The latter can be pyrotechnic or include a part, for example electromechanical capable of providing a delay of great value (from 1 minute to several days). The cord 47 by a sealed passage 46, from the wall 32 initiates the ejection charges 41 which themselves ignite the flash composition 42.

 Before giving relations linking together the value of different parameters to be taken into consideration for dimensioning the elements constituting the invention, the mode of operation of the latter will be briefly recalled.

 On impact, the safety and firing device 52 initiates the cord 47 by means of the delay 45 which is such that the ejection charge 41 is not fired, at the earliest at the end of the deformation of the cap. This ignition is carried out, whether the impact occurs on a hard or soft target.

In both cases, the effect is not the same.

 In this application, on impact on a hard target, the contact force is quite large and allows the cap 10 to be crushed until the structure 31 stops completely or almost completely.

 The dispersion of the fragments resulting from the composition of the tank speeds, and of the projection speeds of the incendiary fragments are then that optimized in static, that is to say omnidirectional.

 On impact on a soft target, the contact force does not allow the cap 10 to be crushed, there is therefore no significant deceleration. There is penetration of the projectile through the target. The dynamic dispersion is in this case directional towards the target.
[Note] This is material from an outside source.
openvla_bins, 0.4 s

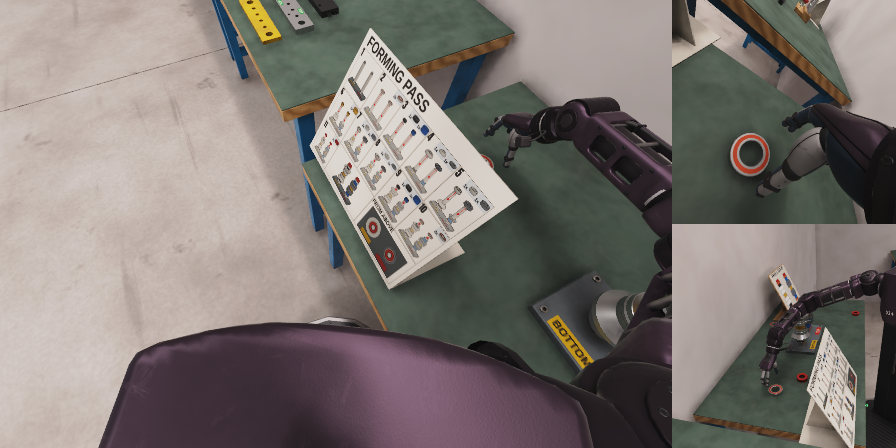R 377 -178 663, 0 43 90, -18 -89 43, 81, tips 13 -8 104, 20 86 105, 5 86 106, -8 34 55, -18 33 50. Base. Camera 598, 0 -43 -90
 Elements relating to the dimensioning of the parameters of the movement of the rear part 40, 50, in the case of impact on a hard target will be given below.

We call:
- Vi, impact speed of the projectile,
- Vr, remaining speed of the rear part of the projectile,
- y supposedly constant deceleration of the rear part during damping,
- T time between the start of impact and the ignition of the dispersion charge, i.e. the minimum delay time 45,
- L, the damping length of the warhead, that is to say the expected length of crushing.

Kinetic energy is absorbed by the length L with a constant deceleration y of the rear part

 The deceleration allows it to size the rear part of the projectile to ensure its resistance to impact on hard target.

 The deceleration law can possibly be adjusted by acting on the structure of the warhead.

The delay time (T) is
2L
5 =
V + Vr
The production of such damping warheads is known to those skilled in the art.

 In the case of use on area decay projectiles with random ignition delay, the time T above is the minimum value of the trigger delay. Vr is 0.

Claims (2)

 1. Projectile having a longitudinal axis XX 'comprising a front cap (10) at least one military charge (30) structurally linked to the cap (10), the projectile comprising at least one safety and firing device (52) d '' one of the charges, the projectile being designed to have kinetic energy E on impact, projectile characterized in that the cap (10) is deformable over a length L, under the action of a substantially constant force F during all the time of the deformation, the force F being calculated to perform on the length L a work at least equal to 90% of the kinetic energy E.  2. Projectile according to claim 1, characterized in that the firing of a military charge is carried out by means of a delay (45) at least equal to the crushing time (X) of the cap (10 ).